Extracting meaning from the spikes involves looking at them collectively over a time window. As with sound, an instantaneous snapshot is not useful: Just as you only hear a rhythm over time, you can only feel a texture as you pull your finger across a surface to sense repeated cycles of increase and decrease in pressure. The speed at which you pull your finger across can also make a difference because it impacts the accuracy of the force measurement at any given time. This means there is an inherent engineering tradeoff between speed and accuracy.
Members of the JHU team have done a lot of work in this area, including demonstrating neuromorphic (brain-inspired) texture classification, the importance of the relative change between taxels (tactile pixels) to avoid ambiguity and the effective use of fabric- and silicon-based soft fingers. In addition, they’ve shown that, with just a few taxels, they can get high accuracy in determining the orientation of edges when sensing an object. Finally, just last year, they showed how they were able to combine tactile sensing with proprioception, providing information about the speed of movement across a surface, which helps interpret the signals and improve classification accuracy.
Closing the loop
When dealing with prosthetics, however, feeling surfaces is not enough. Just like bodies, prosthetics can be damaged, and pain is the mechanism we use to stop this. To work, nociceptors (from the word “noxious”) have to be fast, so the JHU researchers developed a circuit with just three neurons that works out whether a stimulus is likely to be harmful. One measures force, another measures area and a third determines whether these together represent an amount of pressure that could cause damage. If yes, spikes can be sent by fast channels directly to the spinal cord to induce a reflex action away from danger.
Tying the sensors into the prosthetic-human action/reaction loop has been a critical part of the work. The group has been using targeted transcutaneous electrical nerve stimulation (tTENS) to get a spiking signal from the prosthesis into the brain via the skin of an amputee. In a 2020 paper, they showed that the information can indeed be used by the brain when the stimulation matches what the brain would be expecting from the phantom hand—the hand that is no longer there but which the brain still remembers and residually expects input from. According to the paper, this “leads to faster information transfer and increased number of functional connection paths among somatosensory, motor and multisensory processing systems.”

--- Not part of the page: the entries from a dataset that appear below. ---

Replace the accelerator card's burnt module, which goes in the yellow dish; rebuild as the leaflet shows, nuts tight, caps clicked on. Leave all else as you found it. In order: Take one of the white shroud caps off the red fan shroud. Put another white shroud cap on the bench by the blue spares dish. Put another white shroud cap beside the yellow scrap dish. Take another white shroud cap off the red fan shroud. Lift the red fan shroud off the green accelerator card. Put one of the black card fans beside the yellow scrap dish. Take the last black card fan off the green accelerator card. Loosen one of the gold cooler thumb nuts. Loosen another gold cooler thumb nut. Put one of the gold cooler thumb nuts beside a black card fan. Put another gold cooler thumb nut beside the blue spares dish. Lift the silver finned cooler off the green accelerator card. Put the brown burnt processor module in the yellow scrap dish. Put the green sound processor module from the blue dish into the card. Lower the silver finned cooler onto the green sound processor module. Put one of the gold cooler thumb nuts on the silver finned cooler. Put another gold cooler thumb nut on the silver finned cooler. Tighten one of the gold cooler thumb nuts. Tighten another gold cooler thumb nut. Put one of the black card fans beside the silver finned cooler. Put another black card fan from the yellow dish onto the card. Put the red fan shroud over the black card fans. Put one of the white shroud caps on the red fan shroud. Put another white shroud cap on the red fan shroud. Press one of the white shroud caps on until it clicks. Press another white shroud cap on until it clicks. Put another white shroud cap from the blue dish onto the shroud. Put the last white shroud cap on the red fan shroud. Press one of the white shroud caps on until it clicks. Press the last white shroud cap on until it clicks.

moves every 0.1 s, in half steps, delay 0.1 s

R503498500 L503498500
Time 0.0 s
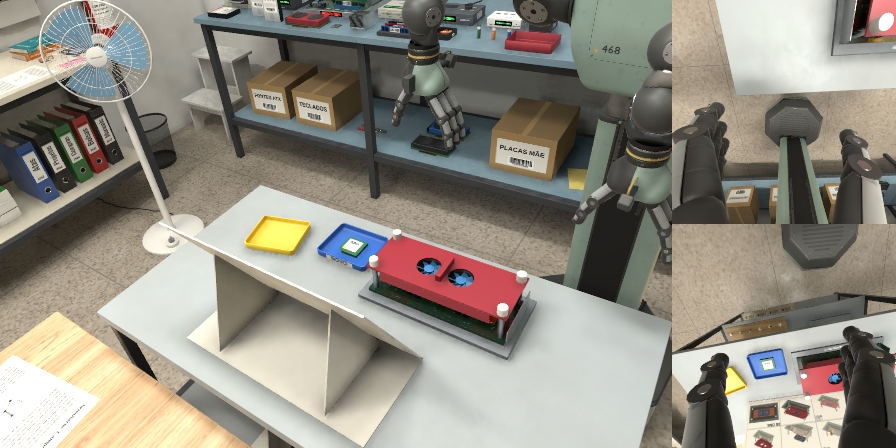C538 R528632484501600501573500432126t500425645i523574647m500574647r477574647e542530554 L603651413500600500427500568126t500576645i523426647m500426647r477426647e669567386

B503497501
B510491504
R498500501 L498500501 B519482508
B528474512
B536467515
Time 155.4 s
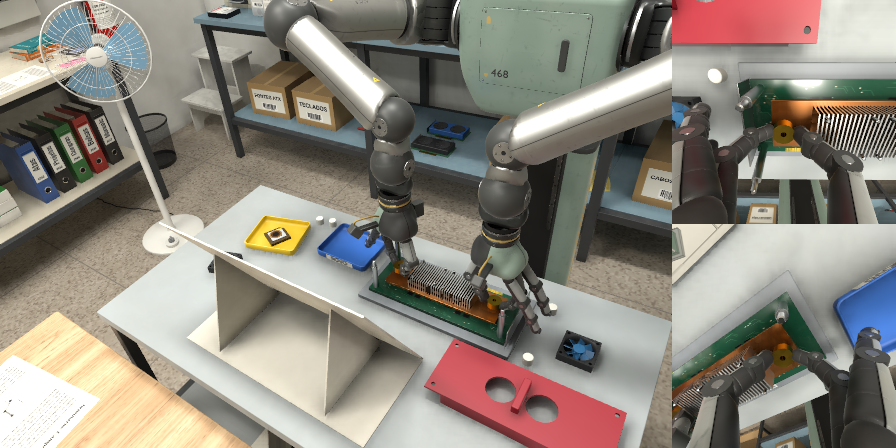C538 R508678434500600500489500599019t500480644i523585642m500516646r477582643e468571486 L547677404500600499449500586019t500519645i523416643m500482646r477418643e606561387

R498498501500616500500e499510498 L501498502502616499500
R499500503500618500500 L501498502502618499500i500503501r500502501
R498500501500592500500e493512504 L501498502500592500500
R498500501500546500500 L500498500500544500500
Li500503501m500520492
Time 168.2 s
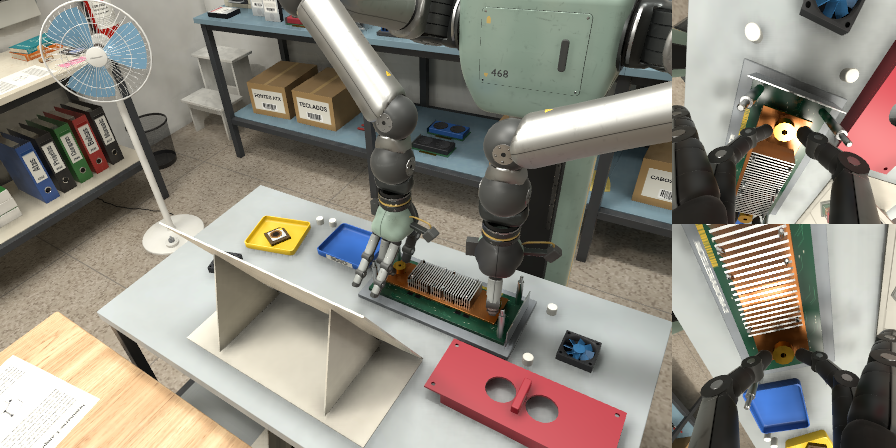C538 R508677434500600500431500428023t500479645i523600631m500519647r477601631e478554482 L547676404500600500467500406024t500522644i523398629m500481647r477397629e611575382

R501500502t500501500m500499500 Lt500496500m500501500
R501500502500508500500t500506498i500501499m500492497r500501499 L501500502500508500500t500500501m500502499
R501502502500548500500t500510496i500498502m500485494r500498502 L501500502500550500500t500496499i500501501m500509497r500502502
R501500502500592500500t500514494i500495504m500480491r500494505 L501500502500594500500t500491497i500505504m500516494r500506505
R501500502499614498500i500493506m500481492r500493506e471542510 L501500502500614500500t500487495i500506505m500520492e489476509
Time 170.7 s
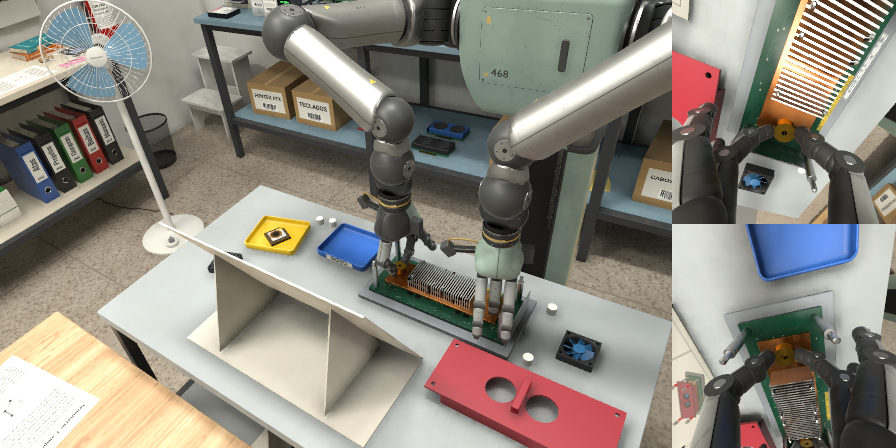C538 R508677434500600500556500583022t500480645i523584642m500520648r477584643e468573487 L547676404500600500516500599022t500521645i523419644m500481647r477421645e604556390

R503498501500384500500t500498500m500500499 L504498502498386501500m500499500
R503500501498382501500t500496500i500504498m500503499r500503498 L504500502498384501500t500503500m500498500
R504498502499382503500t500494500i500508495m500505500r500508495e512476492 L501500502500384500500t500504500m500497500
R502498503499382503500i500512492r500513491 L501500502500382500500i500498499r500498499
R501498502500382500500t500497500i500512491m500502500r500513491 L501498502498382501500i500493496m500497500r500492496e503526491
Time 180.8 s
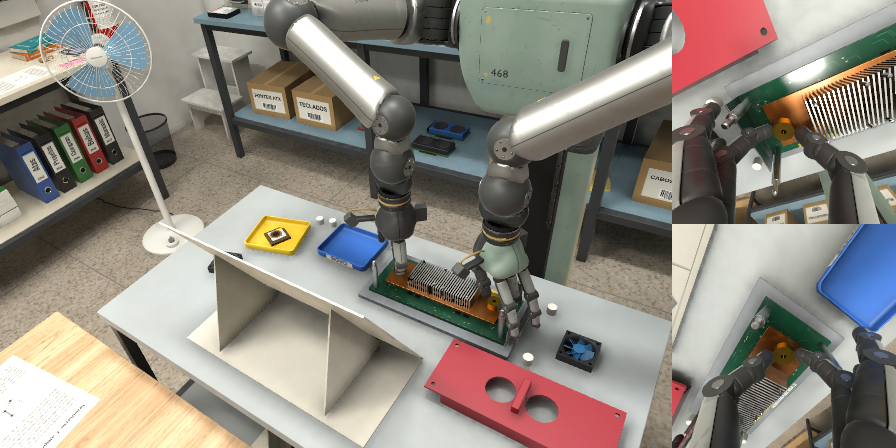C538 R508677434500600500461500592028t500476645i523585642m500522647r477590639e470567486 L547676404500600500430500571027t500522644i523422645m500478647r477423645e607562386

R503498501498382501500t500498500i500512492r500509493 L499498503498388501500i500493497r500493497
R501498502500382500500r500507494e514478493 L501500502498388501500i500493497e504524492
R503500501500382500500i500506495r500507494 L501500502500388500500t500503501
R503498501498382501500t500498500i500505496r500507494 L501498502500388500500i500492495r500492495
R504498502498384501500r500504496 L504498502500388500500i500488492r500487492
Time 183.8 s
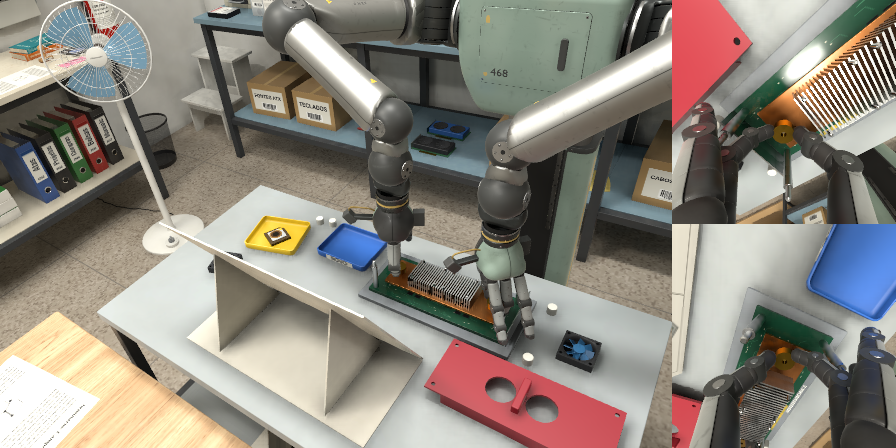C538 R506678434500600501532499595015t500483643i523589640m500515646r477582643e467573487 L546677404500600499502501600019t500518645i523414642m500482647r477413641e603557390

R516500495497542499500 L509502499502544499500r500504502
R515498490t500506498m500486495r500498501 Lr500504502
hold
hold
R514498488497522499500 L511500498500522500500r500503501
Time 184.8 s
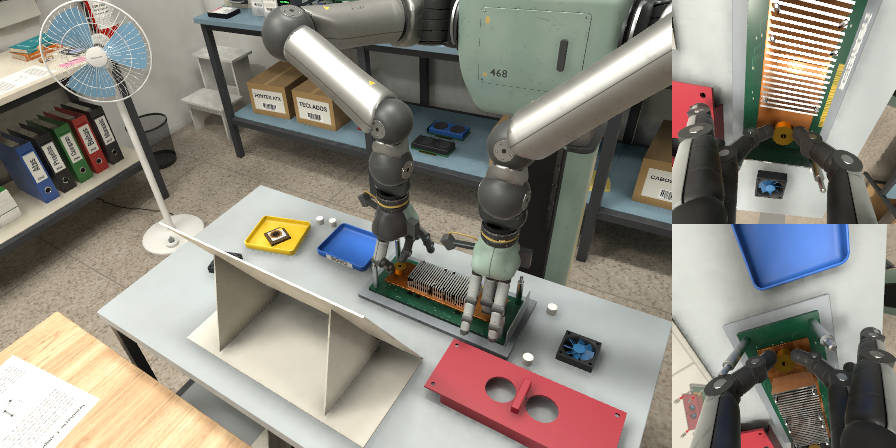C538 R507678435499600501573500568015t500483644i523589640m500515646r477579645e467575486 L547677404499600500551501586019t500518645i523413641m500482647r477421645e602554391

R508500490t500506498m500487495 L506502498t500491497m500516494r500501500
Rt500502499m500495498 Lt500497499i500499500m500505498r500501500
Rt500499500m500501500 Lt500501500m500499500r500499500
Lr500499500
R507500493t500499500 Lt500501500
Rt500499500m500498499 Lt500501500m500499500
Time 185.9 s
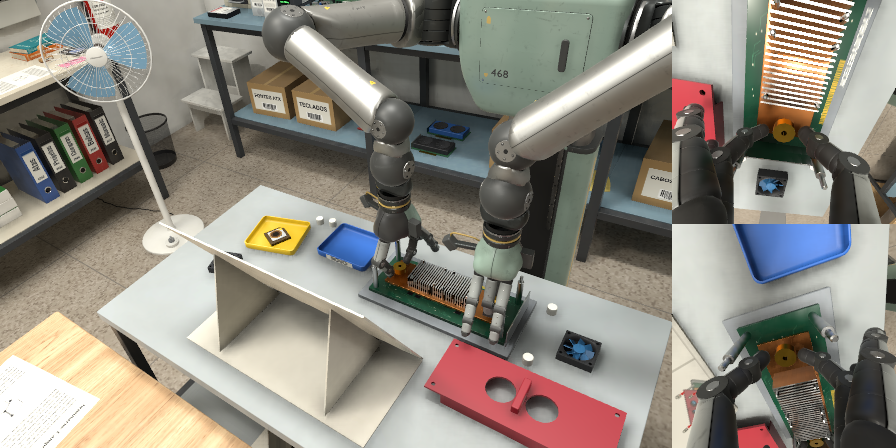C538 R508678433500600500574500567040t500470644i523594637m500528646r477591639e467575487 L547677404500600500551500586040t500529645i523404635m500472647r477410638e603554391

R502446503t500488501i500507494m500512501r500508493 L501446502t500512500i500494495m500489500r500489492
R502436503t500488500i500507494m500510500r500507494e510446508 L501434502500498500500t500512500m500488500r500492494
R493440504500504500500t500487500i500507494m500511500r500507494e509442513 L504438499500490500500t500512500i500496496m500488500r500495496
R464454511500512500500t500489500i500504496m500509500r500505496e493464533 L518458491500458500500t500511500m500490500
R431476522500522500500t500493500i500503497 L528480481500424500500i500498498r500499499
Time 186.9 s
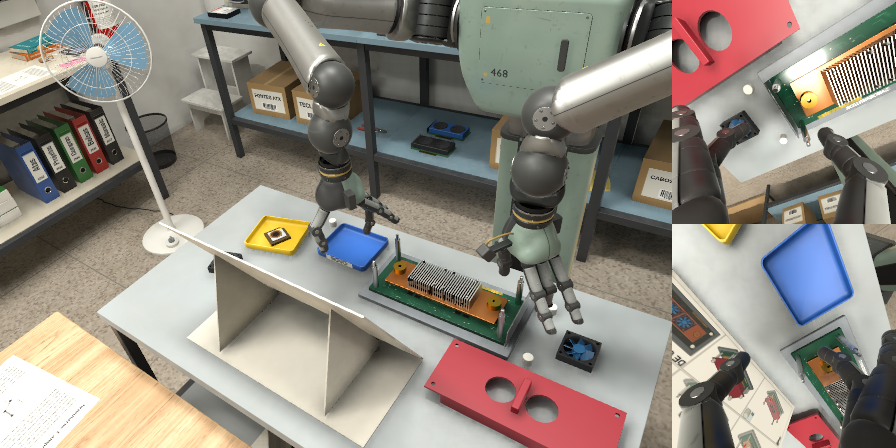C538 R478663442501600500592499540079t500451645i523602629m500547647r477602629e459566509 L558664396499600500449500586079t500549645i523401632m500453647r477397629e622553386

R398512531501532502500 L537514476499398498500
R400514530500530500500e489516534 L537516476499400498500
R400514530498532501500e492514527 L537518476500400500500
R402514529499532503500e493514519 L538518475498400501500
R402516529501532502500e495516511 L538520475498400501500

Researchers have already shown that robots can combine vision and tactile sensing to better coordinate action, so most of these technologies should directly benefit this field, too. Given that the largest mass market for robots is expected to be in the area of personal and home care—particularly in support of our aging population—the ability to feel the subtleties of physical interactions is likely to become increasingly important. Whether it’s to support someone frail, handle breakable glassware or slice a tomato, success will inevitably require sensitive touch.